= Talcott Mountain Science Center =

Talcott Mountain Science Center for Student Involvement ("TMSC") is a non profit corporation in Avon, Connecticut. It is dedicated to the improvement of science education and does so by working directly with students, teachers, and the general public. Located in Avon CT, Talcott Mountain Science Center tries to improve lives of all people through an academy, research institute, and science center programs.

== History ==

Talcott Mountain Science Center Logo

TMSC was established in 1967 under a program of the U.S. Department of Education. Its founders were part of the Avon Public School district and included Superintendent Francis Driscoll and science teachers Donald P. La Salle and George C. Atamian. Its campus atop Talcott Mountain is a former Project Nike missile radar site ("HA-85") that formed part of the U.S. defenses during the Cold War. Initially three small buildings and a guard shack, the Center today houses four main campus buildings with classrooms and laboratories, as well as a weather research station, two observatories, the largest teaching planetarium in Connecticut and - within the surrounding 15 miles - a large visible model of the Solar System.

== Activities ==
The Center provides direct science education in schools in central Connecticut, online resources via the internet, teacher training in science methods, as well as public programs by appointment for students and adults on weekends and evenings, vacations and summers.

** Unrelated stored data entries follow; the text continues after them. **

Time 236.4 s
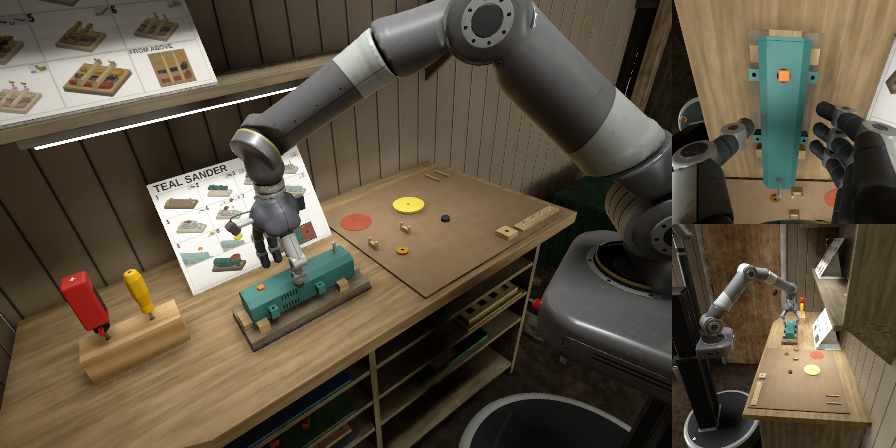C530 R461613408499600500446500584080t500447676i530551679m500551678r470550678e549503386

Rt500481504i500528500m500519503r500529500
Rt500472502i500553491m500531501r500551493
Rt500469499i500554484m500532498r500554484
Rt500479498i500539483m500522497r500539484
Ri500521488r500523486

Courses include general science for younger students, and enrichment and student-based research in astronomy, chronobiology, computers, ecology, geology, green energy, magic and science, meteorology, music technology, robotics, and video production.

The Center produces curriculum for its own use as well as on a contracted basis for schools and projects. It has originated a number of nationwide educational projects under the U.S. Department of Education and the National Science Foundation. It has been an international consultant to overseas schools in Northern Africa, Eastern Europe and the Mediterranean region.

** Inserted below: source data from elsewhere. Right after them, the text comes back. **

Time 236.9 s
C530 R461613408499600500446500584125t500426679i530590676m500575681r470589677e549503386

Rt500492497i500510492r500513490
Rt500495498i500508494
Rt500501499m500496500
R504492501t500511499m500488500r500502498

The Center houses the Talcott Mountain Academy for Science, Mathematics and Technology, a private independent co-educational day school centered on science and providing all academic subjects in grades K-8. The school is targeted at students who want to go above and beyond with gifted and talented educational opportunities to improve the daily lives of their students. Talcott Mountain Academy promotes community engagement, fun and enjoyment, unity, and more educational opportunities to have the children work together to improve their world.

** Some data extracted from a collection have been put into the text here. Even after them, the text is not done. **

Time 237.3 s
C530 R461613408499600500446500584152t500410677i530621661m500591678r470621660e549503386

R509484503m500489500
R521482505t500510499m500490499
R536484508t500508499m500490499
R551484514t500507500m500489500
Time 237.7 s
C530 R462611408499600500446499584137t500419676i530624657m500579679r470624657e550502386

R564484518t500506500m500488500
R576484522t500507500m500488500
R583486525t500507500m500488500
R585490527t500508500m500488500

Notably, in 2025, Talcott Mountain Science Center & Academy added a third branch to their organization, Talcott Mountain Research Institute. The goal of the research institute was to conduct research to benefit the overall world. Launching in Summer 2026, the TMRI is launching a High School Stem Research Program, a program offering science projects to dedicated high school students. TMRI is constantly expanding for additional programs such as a new lecture series and travel programs, often considered one of the places for research in the Greater Hartford area.